Hardcore event Raw Fest is the latest casualty of Russia's festival purge, drawing the ire of authorities for booking pro-government Ukrainian acts

By IQ on 12 Jul 2016

Foreseen, Raw Fest secret show

Headliner Foreseen played a secret show in Moscow after Raw Fest was axed


image © Facebook.com/Foreseen

The Russian government has torpedoed yet another music festival at the last minute, less than a week after shutting down Moscow dance event Outline for alleged missing permits at a cost to its promoters of ₽100 million (US$1.56m).

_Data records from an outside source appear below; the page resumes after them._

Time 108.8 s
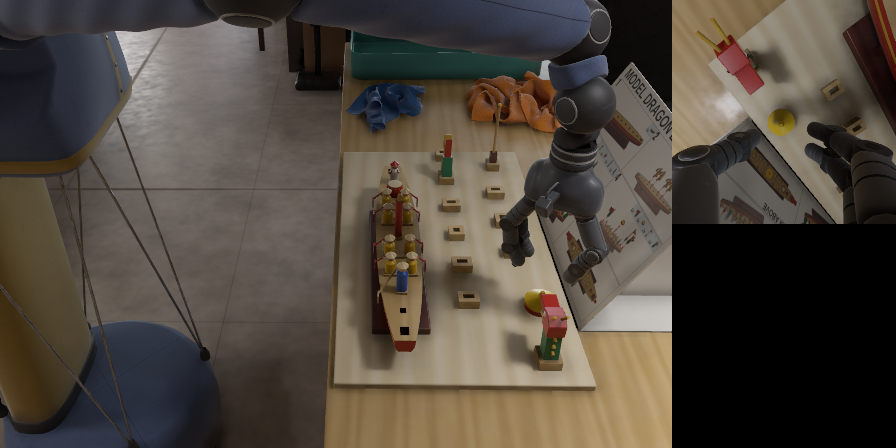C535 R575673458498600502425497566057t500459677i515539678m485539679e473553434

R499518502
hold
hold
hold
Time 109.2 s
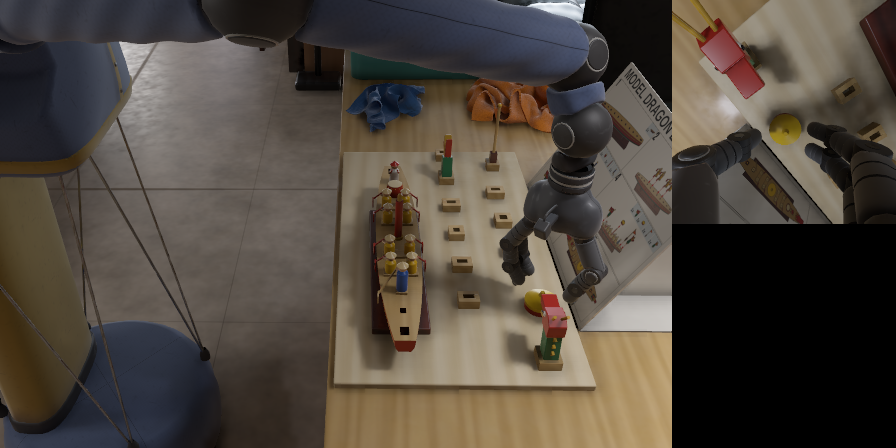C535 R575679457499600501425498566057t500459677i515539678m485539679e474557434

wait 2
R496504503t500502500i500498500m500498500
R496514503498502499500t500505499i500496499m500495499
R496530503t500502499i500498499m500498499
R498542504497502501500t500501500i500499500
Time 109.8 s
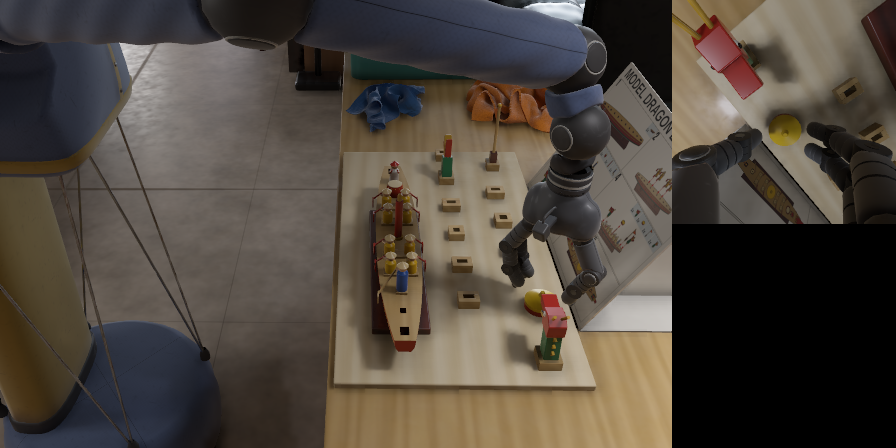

Hardcore punk festival Raw Fest, which was due to take place in Moscow last weekend (9 and 10 July), was called off late on 8 July after “law enforcement promised us and [audiences] all kinds of problems, even if we moved the festival to another location”, wrote the promoters in a now-deleted post on the festival’s VKontakte page (translated by Billboards Vladimir Kozlov).

A letter obtained by Russian whistleblowing site Grani.ru revealed that authorities had taken exception to the festival’s booking of Ukrainian bands Kingpin and Bluesbreaker, who have both previously played fundraisers for the Ukrainian armed forces (currently fighting pro-Russian insurgents – backed by the Kremlin – in eastern Ukraine). “The current situation may lead to massive illegal actions of an extremist nature,” says the document.

“Law enforcement promised us and audiences all kinds of problems, even if we moved the festival to another location”

Comments on the Grani.ru are broadly supportive of Raw Fest, with one comparing contemporary Russian politics to those of the communist Soviet Union in the late 1980s and another calling the Putin régime “fascist”.

Belgian band Arkangel and Finnish act Foreseen were due to headline.

Organisers announced following the cancellation that they would reimburse all ticketholders “out of [their] own pockets”, but it has since emerged that many have been trading their tickets for merchandise instead.

“We thank you for your support,” said the festival in a statement posted earlier today. “We thank everyone who swapped tickets for merch […] and helped us to close the monstrous financial [black] hole [and] extended a helping hand in an extremely difficult situation.

“This year our dream to make the coolest, most sincere hardcore festival in Europe did not come true. But the dream of a better world community ready to support and develop the things they hold dear is not a dream; it is a reality.”